447 2020-02-20 27.94 Thursday 2
497 2020-01-20 29.00 Monday 1
498 2020-01-20 0.49 Monday 1
>>>
Apply an operation
Once we have the split dataset, we can easily apply an operation on a subset of data. To calculate the total spending of the “Fee/Interest Charge” group, we can simply sum up the “Debit” column.
>>> category.get_group('Fee/Interest Charge')['Debit'].sum()
372.1
You might have also noticed, we can use the .loc
approach to achieve exactly same results as the above groupby
method. However, the .loc
approach only does the operation once at a time, whereas the groupby
approach automatically applies the same operation on each group.
>>> df.loc[df['Category'] == 'Fee/Interest Charge']['Debit'].sum()
372.1
If we are to replicate the split & apply process using .loc
approach, it will look like the following. Let’s also compare .loc
with the groupby
method. It’s very clear that the latter is definitely easier to use and also puts the results back into a dataframe structure, which is much more convenient for further processing!

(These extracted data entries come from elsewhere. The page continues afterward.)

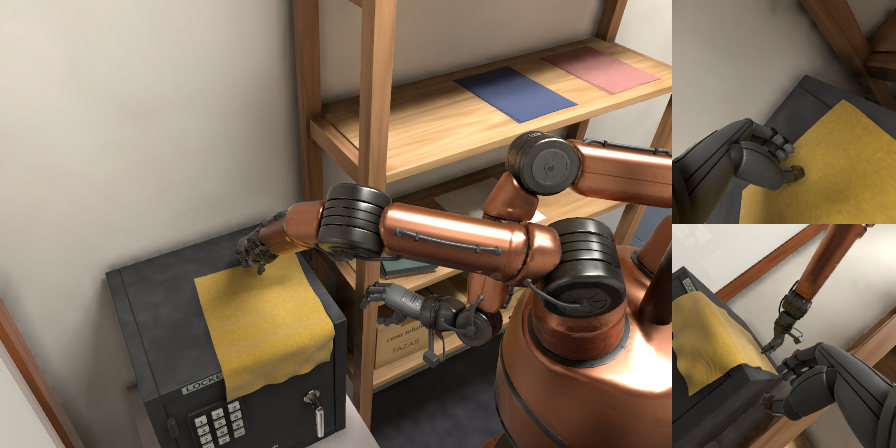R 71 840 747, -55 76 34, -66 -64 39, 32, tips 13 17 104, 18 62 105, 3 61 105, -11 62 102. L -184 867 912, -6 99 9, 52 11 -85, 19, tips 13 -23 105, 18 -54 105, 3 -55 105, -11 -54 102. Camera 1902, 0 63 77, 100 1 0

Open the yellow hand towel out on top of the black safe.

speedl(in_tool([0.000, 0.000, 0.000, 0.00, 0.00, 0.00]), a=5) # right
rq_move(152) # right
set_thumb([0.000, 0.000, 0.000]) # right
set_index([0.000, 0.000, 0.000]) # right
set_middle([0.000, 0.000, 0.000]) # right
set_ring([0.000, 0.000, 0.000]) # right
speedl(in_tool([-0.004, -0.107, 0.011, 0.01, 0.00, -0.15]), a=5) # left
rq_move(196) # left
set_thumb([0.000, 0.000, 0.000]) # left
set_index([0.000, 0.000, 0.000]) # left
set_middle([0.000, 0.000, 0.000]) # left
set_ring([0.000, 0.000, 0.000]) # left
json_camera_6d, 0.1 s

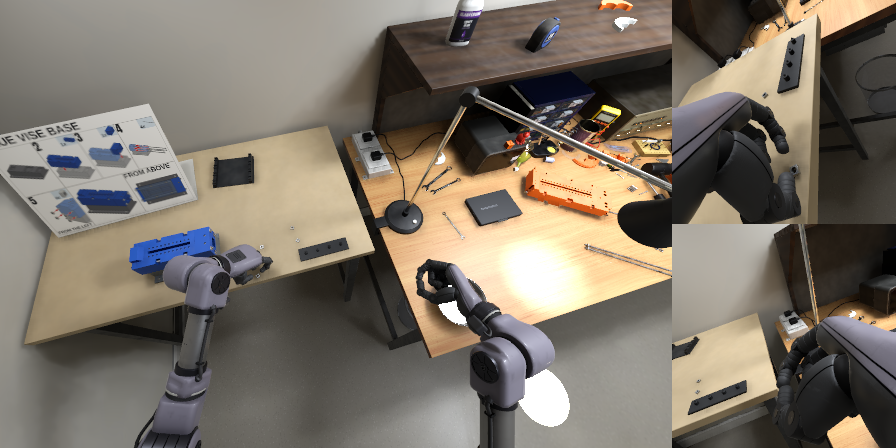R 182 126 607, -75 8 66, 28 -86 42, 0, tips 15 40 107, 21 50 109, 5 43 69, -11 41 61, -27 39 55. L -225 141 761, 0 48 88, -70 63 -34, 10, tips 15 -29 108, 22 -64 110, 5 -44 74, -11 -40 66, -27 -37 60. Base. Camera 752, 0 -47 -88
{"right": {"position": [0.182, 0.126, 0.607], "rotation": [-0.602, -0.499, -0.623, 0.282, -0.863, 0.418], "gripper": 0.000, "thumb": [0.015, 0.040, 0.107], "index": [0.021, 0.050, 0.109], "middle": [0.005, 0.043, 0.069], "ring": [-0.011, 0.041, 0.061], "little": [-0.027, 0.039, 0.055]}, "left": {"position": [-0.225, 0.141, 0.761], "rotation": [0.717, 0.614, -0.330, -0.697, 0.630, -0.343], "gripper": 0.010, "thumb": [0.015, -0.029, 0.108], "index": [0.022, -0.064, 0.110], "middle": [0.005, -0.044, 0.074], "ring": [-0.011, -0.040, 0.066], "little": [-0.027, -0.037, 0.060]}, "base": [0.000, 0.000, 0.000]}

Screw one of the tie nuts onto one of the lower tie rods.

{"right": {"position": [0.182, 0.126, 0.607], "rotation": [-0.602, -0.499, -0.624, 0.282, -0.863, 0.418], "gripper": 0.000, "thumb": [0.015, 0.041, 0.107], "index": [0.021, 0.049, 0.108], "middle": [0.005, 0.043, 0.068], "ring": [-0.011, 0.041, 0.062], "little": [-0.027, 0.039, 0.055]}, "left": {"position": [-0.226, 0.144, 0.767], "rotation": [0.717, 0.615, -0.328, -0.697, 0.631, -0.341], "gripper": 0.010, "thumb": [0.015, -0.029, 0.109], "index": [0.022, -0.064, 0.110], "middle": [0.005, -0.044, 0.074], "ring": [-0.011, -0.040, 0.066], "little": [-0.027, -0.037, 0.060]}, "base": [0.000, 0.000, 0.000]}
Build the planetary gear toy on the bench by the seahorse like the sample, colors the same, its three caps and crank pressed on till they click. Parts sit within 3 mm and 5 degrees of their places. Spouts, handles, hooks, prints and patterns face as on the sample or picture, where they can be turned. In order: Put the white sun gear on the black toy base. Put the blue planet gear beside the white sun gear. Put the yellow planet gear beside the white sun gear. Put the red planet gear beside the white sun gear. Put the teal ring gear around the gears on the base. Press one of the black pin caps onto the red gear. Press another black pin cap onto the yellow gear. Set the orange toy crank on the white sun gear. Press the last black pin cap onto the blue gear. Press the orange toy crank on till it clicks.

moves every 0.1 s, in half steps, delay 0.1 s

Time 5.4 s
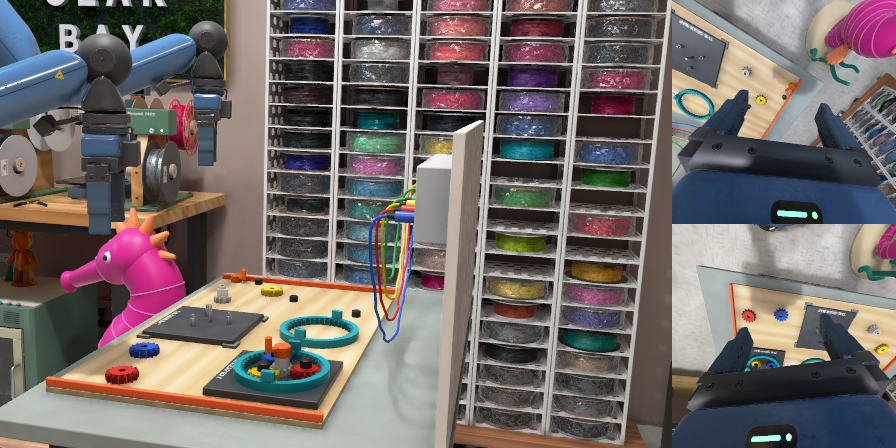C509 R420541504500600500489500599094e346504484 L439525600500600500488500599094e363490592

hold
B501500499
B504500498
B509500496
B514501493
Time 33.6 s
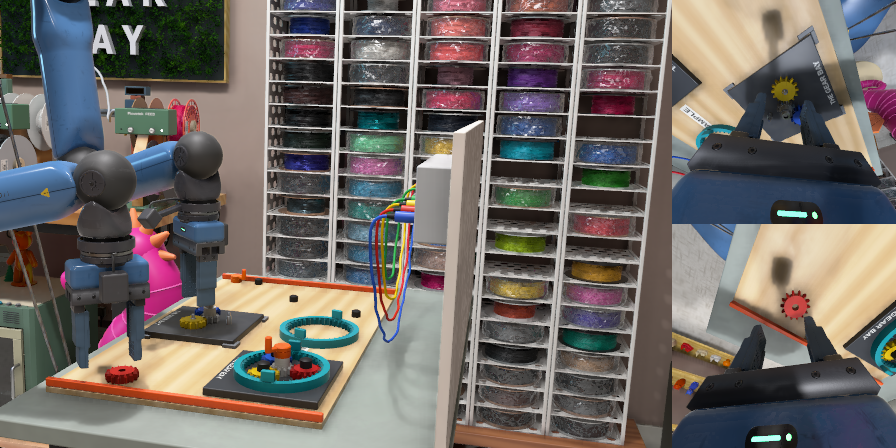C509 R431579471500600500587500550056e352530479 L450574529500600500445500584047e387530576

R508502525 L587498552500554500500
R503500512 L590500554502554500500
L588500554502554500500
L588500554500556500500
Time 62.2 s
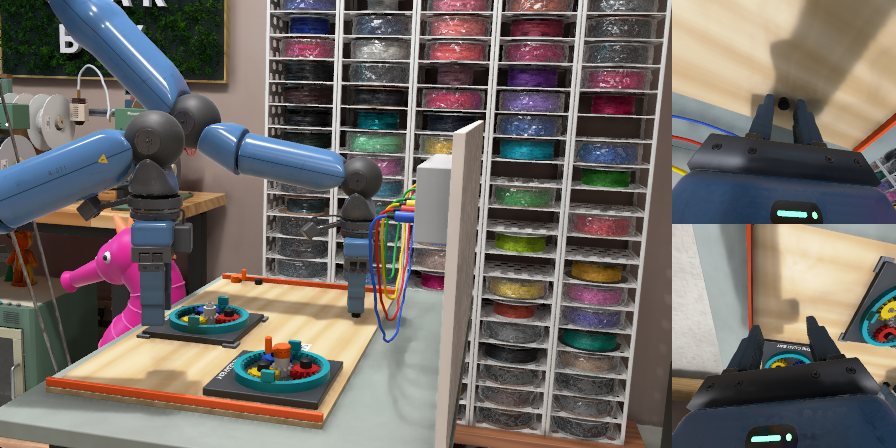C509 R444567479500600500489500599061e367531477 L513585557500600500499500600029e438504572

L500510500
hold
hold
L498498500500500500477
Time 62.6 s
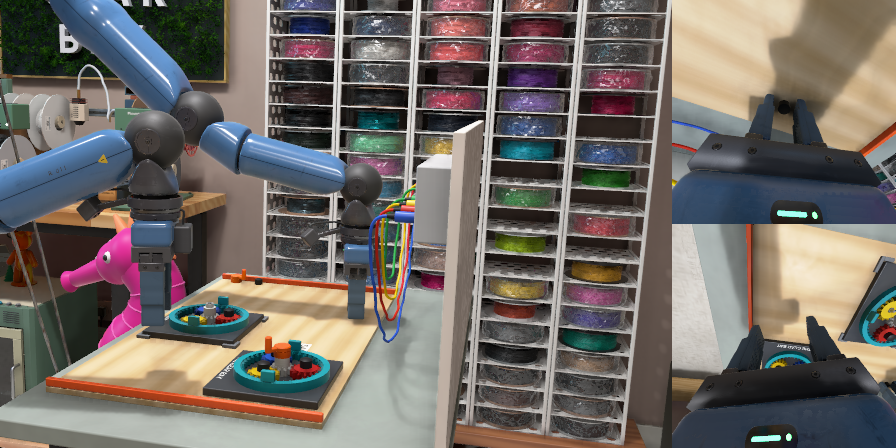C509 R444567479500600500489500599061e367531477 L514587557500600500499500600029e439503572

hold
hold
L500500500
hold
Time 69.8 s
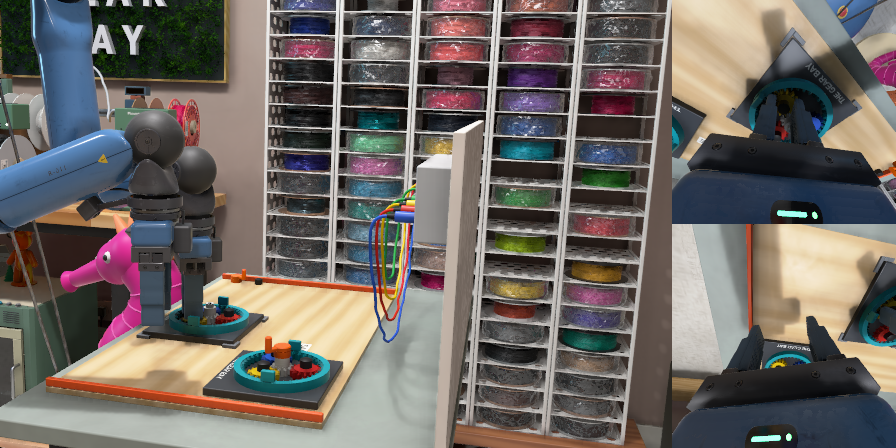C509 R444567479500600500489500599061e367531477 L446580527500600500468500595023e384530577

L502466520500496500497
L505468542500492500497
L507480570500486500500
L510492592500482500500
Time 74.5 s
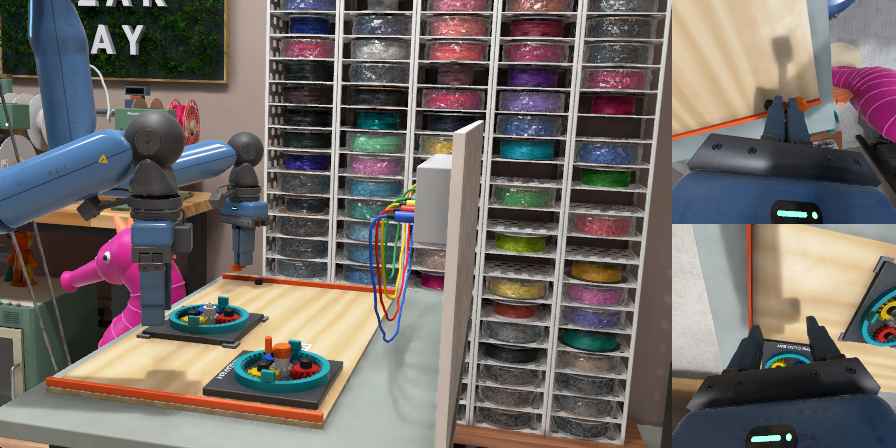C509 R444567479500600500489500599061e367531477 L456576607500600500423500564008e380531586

>>> for c in df['Category'].unique():
print(c + ": " + str(df.loc[df['Category'] == c]['Debit'].sum().round(2)))
Internet: 2999.96
Other Travel: 1237.88
Gas/Automotive: 1218.81
Merchandise: 24126.63
Dining: 1212.05
Health Care: 3198.7
Fee/Interest Charge: 372.1
Phone/Cable: 615.99
Payment/Credit: 0.0
Other Services: 346.42
Professional Services: 79.08
Entertainment: 369.03
Other: 50.0
Insurance: 238.3
>>> df.groupby('Category')['Debit'].sum()
Category
Dining 1212.05
Entertainment 369.03
Fee/Interest Charge 372.10
Gas/Automotive 1218.81
Health Care 3198.70
Insurance 238.30
Internet 2999.96
Merchandise 24126.63
Other 50.00
Other Services 346.42
Other Travel 1237.88
Payment/Credit 0.00
Phone/Cable 615.99
Professional Services 79.08
Name: Debit, dtype: float64
Combining the results
Finally, the combining step is easy to visualize from the results we obtained above, it basically puts the results back into a dataframe and display it in a more meaningful way like the results on the right hand side. The cosmetics are not the focus of this tutorial so we won’t go into that part.